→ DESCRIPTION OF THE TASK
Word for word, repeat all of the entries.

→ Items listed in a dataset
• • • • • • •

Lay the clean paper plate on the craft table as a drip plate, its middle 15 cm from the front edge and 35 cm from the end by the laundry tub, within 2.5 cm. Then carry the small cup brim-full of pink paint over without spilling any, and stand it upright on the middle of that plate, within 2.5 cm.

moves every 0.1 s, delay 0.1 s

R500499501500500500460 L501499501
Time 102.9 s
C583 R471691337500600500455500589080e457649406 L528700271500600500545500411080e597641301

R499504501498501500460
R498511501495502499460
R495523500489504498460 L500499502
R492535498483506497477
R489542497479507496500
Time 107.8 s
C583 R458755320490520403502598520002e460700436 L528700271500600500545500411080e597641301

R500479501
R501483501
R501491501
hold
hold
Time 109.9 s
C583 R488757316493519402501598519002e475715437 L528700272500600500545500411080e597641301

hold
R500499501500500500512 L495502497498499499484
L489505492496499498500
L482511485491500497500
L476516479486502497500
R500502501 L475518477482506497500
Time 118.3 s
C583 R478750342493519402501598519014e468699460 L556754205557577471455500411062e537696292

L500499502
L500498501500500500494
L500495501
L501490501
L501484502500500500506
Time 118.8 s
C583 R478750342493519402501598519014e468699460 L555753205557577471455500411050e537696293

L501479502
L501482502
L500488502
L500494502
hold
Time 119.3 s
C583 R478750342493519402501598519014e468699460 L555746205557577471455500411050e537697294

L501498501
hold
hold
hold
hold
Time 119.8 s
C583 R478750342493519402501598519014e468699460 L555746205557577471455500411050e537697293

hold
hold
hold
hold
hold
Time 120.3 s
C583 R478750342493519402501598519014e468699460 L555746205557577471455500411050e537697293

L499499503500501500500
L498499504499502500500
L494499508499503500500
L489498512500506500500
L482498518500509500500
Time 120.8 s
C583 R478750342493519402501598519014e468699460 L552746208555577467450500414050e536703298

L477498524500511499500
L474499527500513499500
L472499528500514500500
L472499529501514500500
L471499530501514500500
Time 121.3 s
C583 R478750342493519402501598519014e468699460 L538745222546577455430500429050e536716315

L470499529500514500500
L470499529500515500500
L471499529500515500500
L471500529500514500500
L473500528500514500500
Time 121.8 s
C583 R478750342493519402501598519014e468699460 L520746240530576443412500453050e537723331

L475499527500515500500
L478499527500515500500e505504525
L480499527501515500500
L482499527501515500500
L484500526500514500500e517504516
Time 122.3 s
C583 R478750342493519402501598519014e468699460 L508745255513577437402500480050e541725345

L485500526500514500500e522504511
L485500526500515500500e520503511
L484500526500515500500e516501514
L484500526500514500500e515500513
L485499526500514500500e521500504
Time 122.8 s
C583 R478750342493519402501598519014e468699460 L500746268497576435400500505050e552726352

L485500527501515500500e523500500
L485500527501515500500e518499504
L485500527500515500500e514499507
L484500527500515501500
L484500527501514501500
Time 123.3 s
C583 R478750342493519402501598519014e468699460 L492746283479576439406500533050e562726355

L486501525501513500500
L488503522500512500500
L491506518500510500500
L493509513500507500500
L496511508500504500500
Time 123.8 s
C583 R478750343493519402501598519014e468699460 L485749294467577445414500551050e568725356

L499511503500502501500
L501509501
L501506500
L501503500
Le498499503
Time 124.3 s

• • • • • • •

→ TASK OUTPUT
Lay the clean paper plate on the craft table as a drip plate, its middle 15 cm from the front edge and 35 cm from the end by the laundry tub, within 2.5 cm. Then carry the small cup brim-full of pink paint over without spilling any, and stand it upright on the middle of that plate, within 2.5 cm.

moves every 0.1 s, delay 0.1 s

R500499501500500500460 L501499501
Time 102.9 s
C583 R471691337500600500455500589080e457649406 L528700271500600500545500411080e597641301

R499504501498501500460
R498511501495502499460
R495523500489504498460 L500499502
R492535498483506497477
R489542497479507496500
Time 107.8 s
C583 R458755320490520403502598520002e460700436 L528700271500600500545500411080e597641301

R500479501
R501483501
R501491501
hold
hold
Time 109.9 s
C583 R488757316493519402501598519002e475715437 L528700272500600500545500411080e597641301

hold
R500499501500500500512 L495502497498499499484
L489505492496499498500
L482511485491500497500
L476516479486502497500
R500502501 L475518477482506497500
Time 118.3 s
C583 R478750342493519402501598519014e468699460 L556754205557577471455500411062e537696292

L500499502
L500498501500500500494
L500495501
L501490501
L501484502500500500506
Time 118.8 s
C583 R478750342493519402501598519014e468699460 L555753205557577471455500411050e537696293

L501479502
L501482502
L500488502
L500494502
hold
Time 119.3 s
C583 R478750342493519402501598519014e468699460 L555746205557577471455500411050e537697294

L501498501
hold
hold
hold
hold
Time 119.8 s
C583 R478750342493519402501598519014e468699460 L555746205557577471455500411050e537697293

hold
hold
hold
hold
hold
Time 120.3 s
C583 R478750342493519402501598519014e468699460 L555746205557577471455500411050e537697293

L499499503500501500500
L498499504499502500500
L494499508499503500500
L489498512500506500500
L482498518500509500500
Time 120.8 s
C583 R478750342493519402501598519014e468699460 L552746208555577467450500414050e536703298

L477498524500511499500
L474499527500513499500
L472499528500514500500
L472499529501514500500
L471499530501514500500
Time 121.3 s
C583 R478750342493519402501598519014e468699460 L538745222546577455430500429050e536716315

L470499529500514500500
L470499529500515500500
L471499529500515500500
L471500529500514500500
L473500528500514500500
Time 121.8 s
C583 R478750342493519402501598519014e468699460 L520746240530576443412500453050e537723331

L475499527500515500500
L478499527500515500500e505504525
L480499527501515500500
L482499527501515500500
L484500526500514500500e517504516
Time 122.3 s
C583 R478750342493519402501598519014e468699460 L508745255513577437402500480050e541725345

L485500526500514500500e522504511
L485500526500515500500e520503511
L484500526500515500500e516501514
L484500526500514500500e515500513
L485499526500514500500e521500504
Time 122.8 s
C583 R478750342493519402501598519014e468699460 L500746268497576435400500505050e552726352

L485500527501515500500e523500500
L485500527501515500500e518499504
L485500527500515500500e514499507
L484500527500515501500
L484500527501514501500
Time 123.3 s
C583 R478750342493519402501598519014e468699460 L492746283479576439406500533050e562726355

L486501525501513500500
L488503522500512500500
L491506518500510500500
L493509513500507500500
L496511508500504500500
Time 123.8 s
C583 R478750343493519402501598519014e468699460 L485749294467577445414500551050e568725356

L499511503500502501500
L501509501
L501506500
L501503500
Le498499503
Time 124.3 s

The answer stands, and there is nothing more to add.